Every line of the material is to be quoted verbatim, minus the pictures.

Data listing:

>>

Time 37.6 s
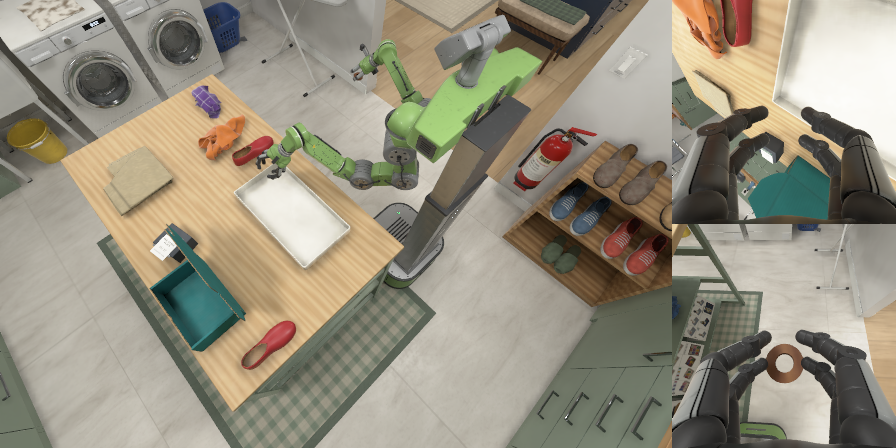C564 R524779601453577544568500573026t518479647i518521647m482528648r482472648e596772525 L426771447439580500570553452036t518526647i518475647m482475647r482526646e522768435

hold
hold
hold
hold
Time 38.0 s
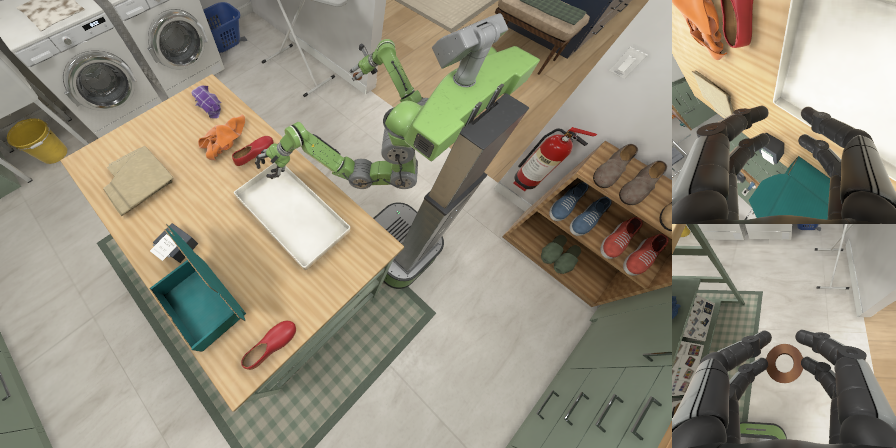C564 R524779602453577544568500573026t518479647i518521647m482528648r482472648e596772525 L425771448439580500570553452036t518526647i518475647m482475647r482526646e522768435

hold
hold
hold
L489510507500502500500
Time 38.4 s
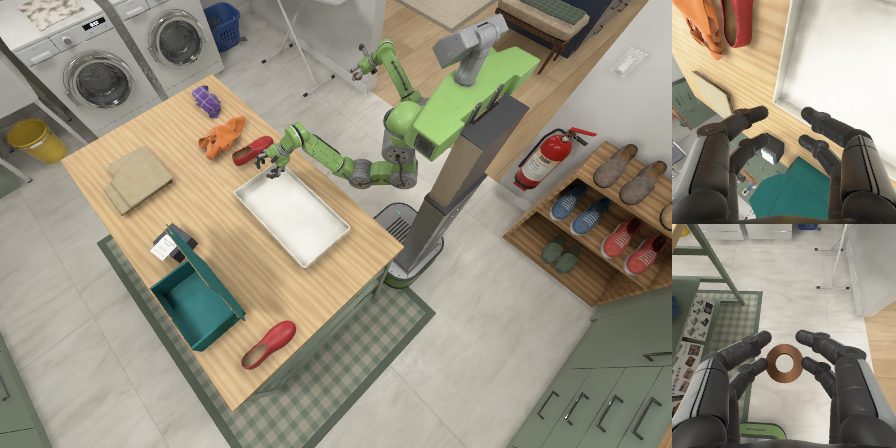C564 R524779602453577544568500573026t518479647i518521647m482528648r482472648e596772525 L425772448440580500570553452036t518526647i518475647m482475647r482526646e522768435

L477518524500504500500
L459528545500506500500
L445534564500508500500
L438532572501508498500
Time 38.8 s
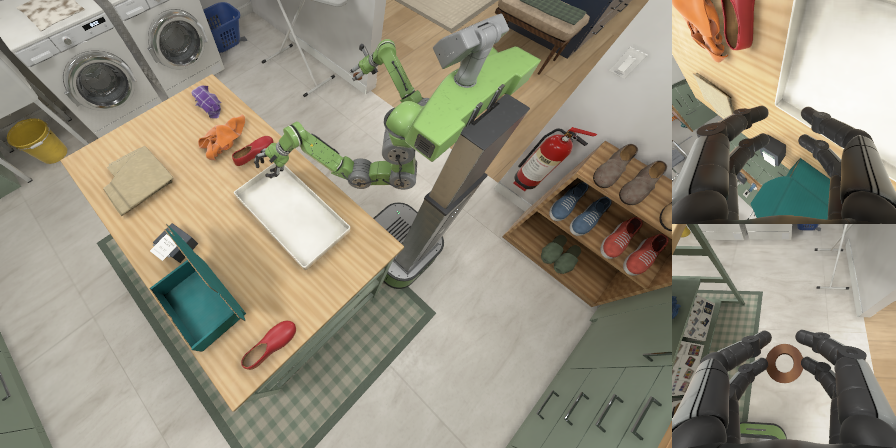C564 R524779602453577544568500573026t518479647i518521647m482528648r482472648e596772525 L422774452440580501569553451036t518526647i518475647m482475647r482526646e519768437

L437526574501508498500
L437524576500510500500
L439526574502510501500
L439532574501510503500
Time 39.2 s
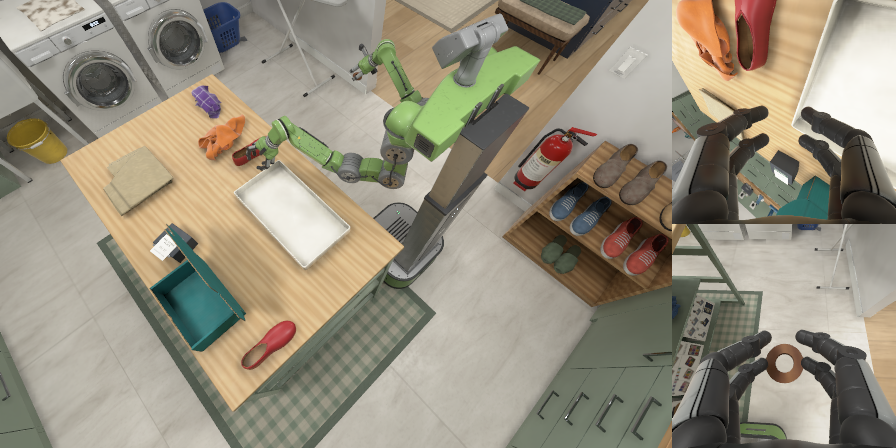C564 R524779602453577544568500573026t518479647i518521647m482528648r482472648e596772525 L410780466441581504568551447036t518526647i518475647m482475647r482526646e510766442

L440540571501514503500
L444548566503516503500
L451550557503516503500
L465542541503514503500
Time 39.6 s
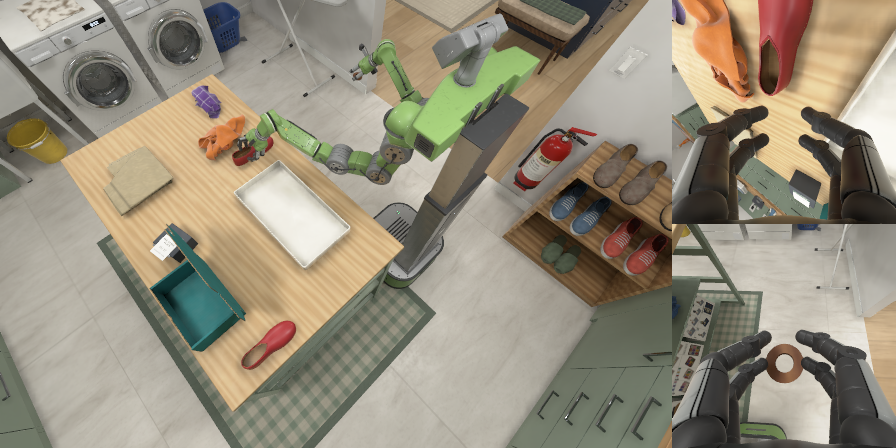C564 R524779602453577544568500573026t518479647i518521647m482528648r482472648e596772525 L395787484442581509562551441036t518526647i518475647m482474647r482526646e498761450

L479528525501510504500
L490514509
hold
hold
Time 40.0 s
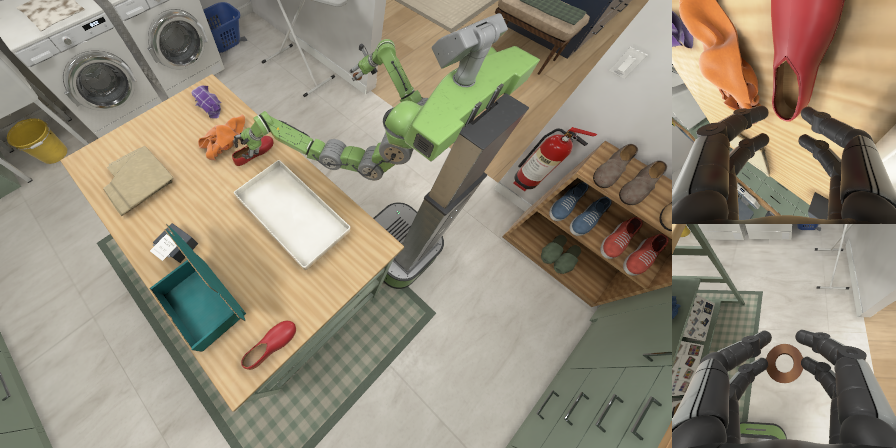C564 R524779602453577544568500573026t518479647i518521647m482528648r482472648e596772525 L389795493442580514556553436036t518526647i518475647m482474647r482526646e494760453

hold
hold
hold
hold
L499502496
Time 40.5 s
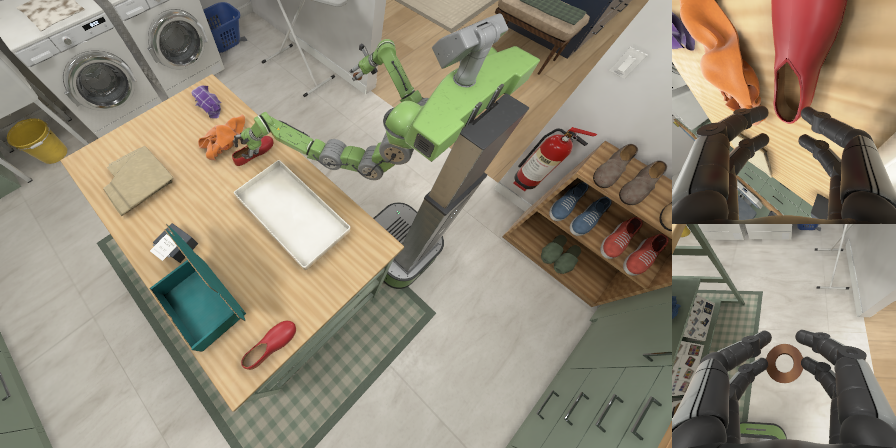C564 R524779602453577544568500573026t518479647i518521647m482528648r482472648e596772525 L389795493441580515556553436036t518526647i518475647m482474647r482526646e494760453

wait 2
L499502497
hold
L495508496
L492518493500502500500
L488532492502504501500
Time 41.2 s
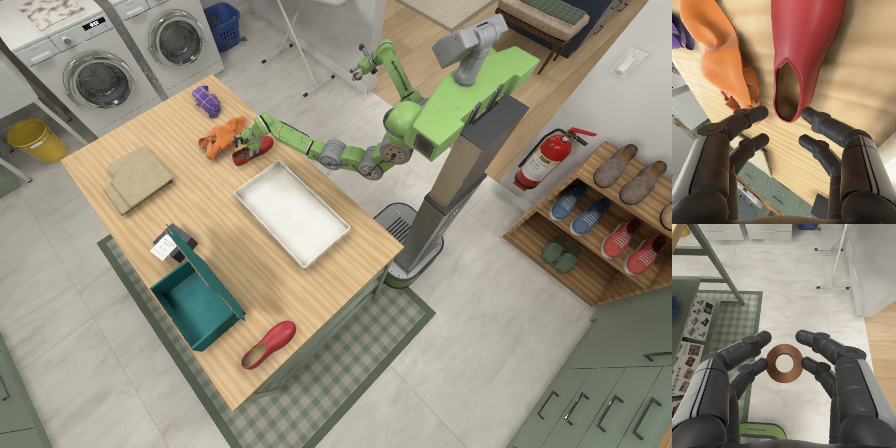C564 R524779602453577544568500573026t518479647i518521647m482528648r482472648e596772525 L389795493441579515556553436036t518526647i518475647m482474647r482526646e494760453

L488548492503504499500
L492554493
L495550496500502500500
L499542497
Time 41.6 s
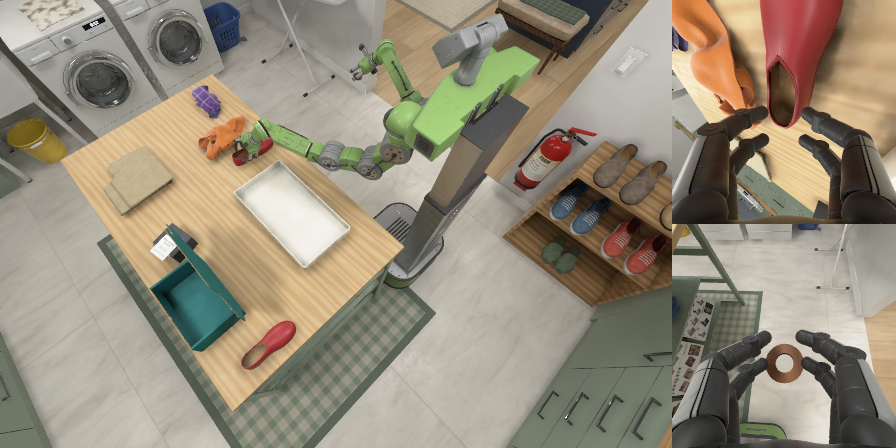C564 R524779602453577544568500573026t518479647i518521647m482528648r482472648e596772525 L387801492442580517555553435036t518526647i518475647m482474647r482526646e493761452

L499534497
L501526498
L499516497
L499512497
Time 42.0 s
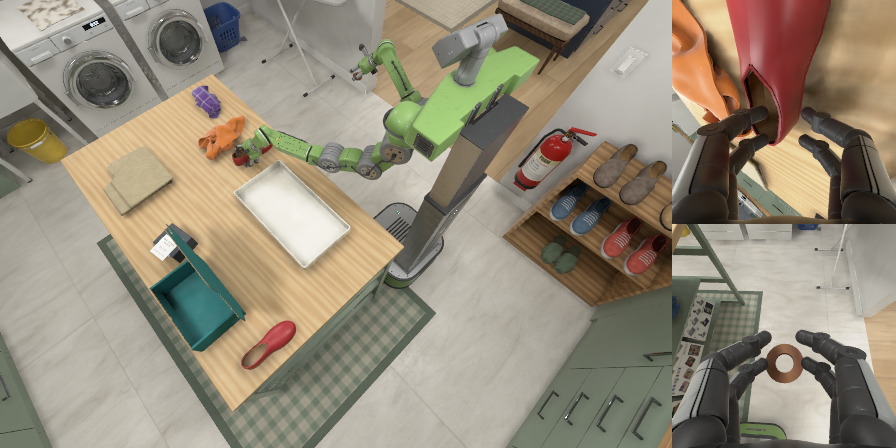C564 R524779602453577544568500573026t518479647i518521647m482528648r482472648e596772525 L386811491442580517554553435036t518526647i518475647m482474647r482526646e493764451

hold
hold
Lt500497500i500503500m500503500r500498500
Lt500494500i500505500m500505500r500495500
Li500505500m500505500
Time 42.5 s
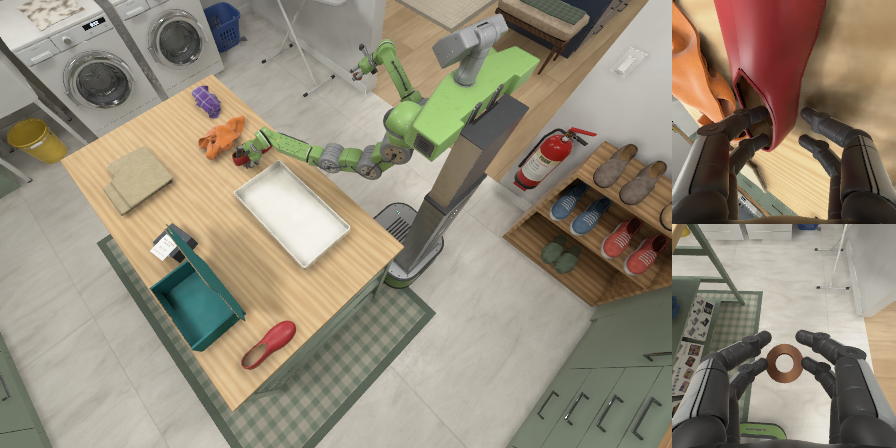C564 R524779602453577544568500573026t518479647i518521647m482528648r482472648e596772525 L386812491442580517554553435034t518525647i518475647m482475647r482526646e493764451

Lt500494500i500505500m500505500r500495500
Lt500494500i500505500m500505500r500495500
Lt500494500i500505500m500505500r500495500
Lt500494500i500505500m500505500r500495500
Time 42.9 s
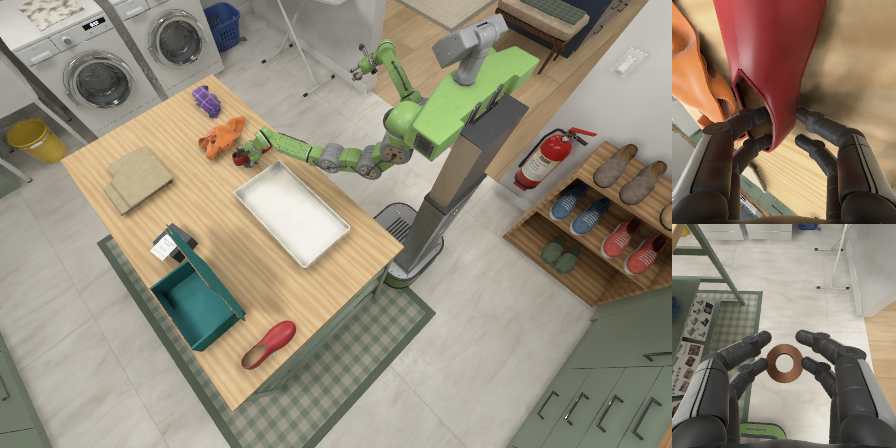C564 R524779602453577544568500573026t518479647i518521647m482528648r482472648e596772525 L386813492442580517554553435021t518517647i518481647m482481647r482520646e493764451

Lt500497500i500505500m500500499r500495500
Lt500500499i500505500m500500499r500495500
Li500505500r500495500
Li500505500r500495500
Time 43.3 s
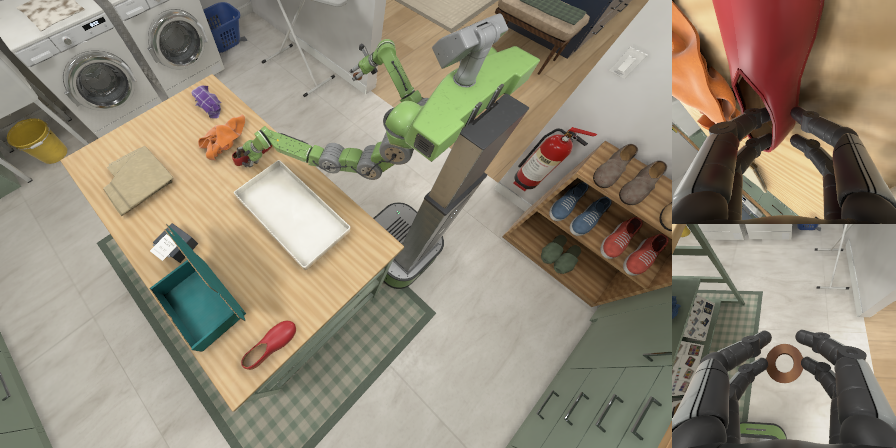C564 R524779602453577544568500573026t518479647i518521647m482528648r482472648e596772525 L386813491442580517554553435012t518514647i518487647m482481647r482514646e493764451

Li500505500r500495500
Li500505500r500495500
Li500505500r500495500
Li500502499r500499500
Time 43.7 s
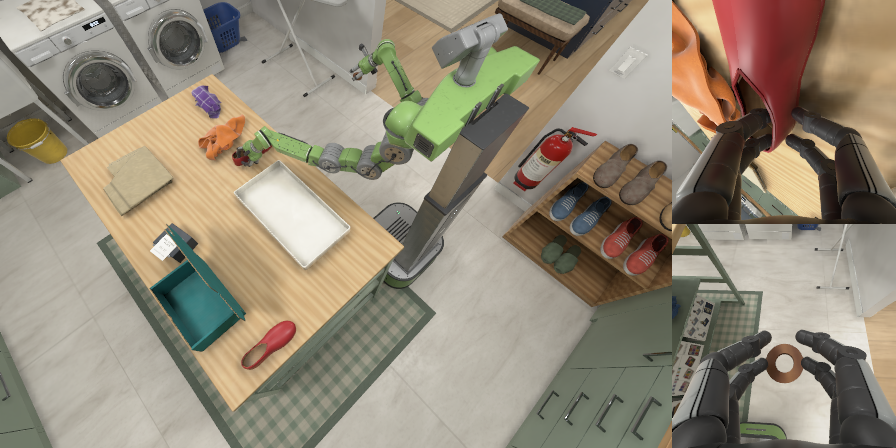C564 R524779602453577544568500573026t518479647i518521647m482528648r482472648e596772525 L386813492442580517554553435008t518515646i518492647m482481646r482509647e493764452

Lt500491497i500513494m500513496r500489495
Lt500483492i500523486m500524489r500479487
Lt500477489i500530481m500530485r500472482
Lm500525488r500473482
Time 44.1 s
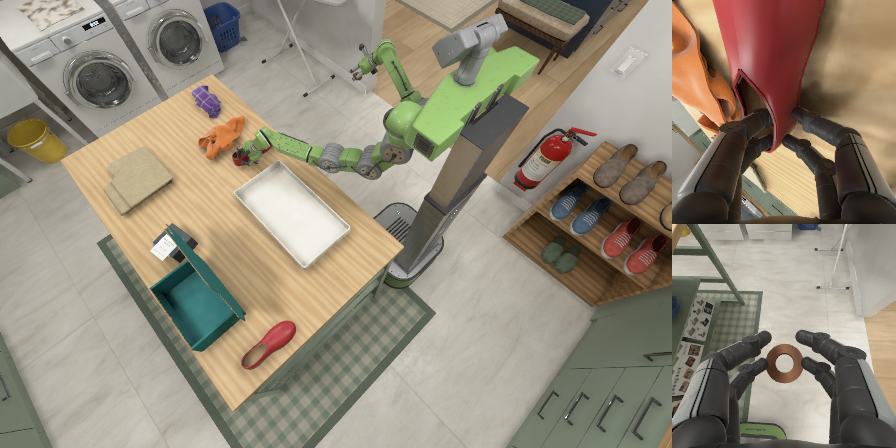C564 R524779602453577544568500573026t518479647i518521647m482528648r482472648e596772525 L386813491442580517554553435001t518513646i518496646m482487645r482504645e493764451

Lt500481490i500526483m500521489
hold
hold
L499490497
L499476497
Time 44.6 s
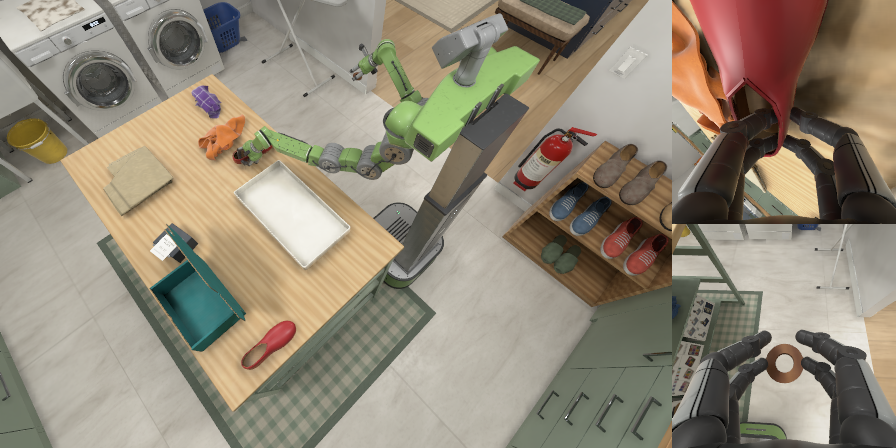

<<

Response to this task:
Time 37.6 s
C564 R524779601453577544568500573026t518479647i518521647m482528648r482472648e596772525 L426771447439580500570553452036t518526647i518475647m482475647r482526646e522768435

hold
hold
hold
hold
Time 38.0 s
C564 R524779602453577544568500573026t518479647i518521647m482528648r482472648e596772525 L425771448439580500570553452036t518526647i518475647m482475647r482526646e522768435

hold
hold
hold
L489510507500502500500
Time 38.4 s
C564 R524779602453577544568500573026t518479647i518521647m482528648r482472648e596772525 L425772448440580500570553452036t518526647i518475647m482475647r482526646e522768435

L477518524500504500500
L459528545500506500500
L445534564500508500500
L438532572501508498500
Time 38.8 s
C564 R524779602453577544568500573026t518479647i518521647m482528648r482472648e596772525 L422774452440580501569553451036t518526647i518475647m482475647r482526646e519768437

L437526574501508498500
L437524576500510500500
L439526574502510501500
L439532574501510503500
Time 39.2 s
C564 R524779602453577544568500573026t518479647i518521647m482528648r482472648e596772525 L410780466441581504568551447036t518526647i518475647m482475647r482526646e510766442

L440540571501514503500
L444548566503516503500
L451550557503516503500
L465542541503514503500
Time 39.6 s
C564 R524779602453577544568500573026t518479647i518521647m482528648r482472648e596772525 L395787484442581509562551441036t518526647i518475647m482474647r482526646e498761450

L479528525501510504500
L490514509
hold
hold
Time 40.0 s
C564 R524779602453577544568500573026t518479647i518521647m482528648r482472648e596772525 L389795493442580514556553436036t518526647i518475647m482474647r482526646e494760453

hold
hold
hold
hold
L499502496
Time 40.5 s
C564 R524779602453577544568500573026t518479647i518521647m482528648r482472648e596772525 L389795493441580515556553436036t518526647i518475647m482474647r482526646e494760453

wait 2
L499502497
hold
L495508496
L492518493500502500500
L488532492502504501500
Time 41.2 s
C564 R524779602453577544568500573026t518479647i518521647m482528648r482472648e596772525 L389795493441579515556553436036t518526647i518475647m482474647r482526646e494760453

L488548492503504499500
L492554493
L495550496500502500500
L499542497
Time 41.6 s
C564 R524779602453577544568500573026t518479647i518521647m482528648r482472648e596772525 L387801492442580517555553435036t518526647i518475647m482474647r482526646e493761452

L499534497
L501526498
L499516497
L499512497
Time 42.0 s
C564 R524779602453577544568500573026t518479647i518521647m482528648r482472648e596772525 L386811491442580517554553435036t518526647i518475647m482474647r482526646e493764451

hold
hold
Lt500497500i500503500m500503500r500498500
Lt500494500i500505500m500505500r500495500
Li500505500m500505500
Time 42.5 s
C564 R524779602453577544568500573026t518479647i518521647m482528648r482472648e596772525 L386812491442580517554553435034t518525647i518475647m482475647r482526646e493764451

Lt500494500i500505500m500505500r500495500
Lt500494500i500505500m500505500r500495500
Lt500494500i500505500m500505500r500495500
Lt500494500i500505500m500505500r500495500
Time 42.9 s
C564 R524779602453577544568500573026t518479647i518521647m482528648r482472648e596772525 L386813492442580517554553435021t518517647i518481647m482481647r482520646e493764451

Lt500497500i500505500m500500499r500495500
Lt500500499i500505500m500500499r500495500
Li500505500r500495500
Li500505500r500495500
Time 43.3 s
C564 R524779602453577544568500573026t518479647i518521647m482528648r482472648e596772525 L386813491442580517554553435012t518514647i518487647m482481647r482514646e493764451

Li500505500r500495500
Li500505500r500495500
Li500505500r500495500
Li500502499r500499500
Time 43.7 s
C564 R524779602453577544568500573026t518479647i518521647m482528648r482472648e596772525 L386813492442580517554553435008t518515646i518492647m482481646r482509647e493764452

Lt500491497i500513494m500513496r500489495
Lt500483492i500523486m500524489r500479487
Lt500477489i500530481m500530485r500472482
Lm500525488r500473482
Time 44.1 s
C564 R524779602453577544568500573026t518479647i518521647m482528648r482472648e596772525 L386813491442580517554553435001t518513646i518496646m482487645r482504645e493764451

Lt500481490i500526483m500521489
hold
hold
L499490497
L499476497
Time 44.6 s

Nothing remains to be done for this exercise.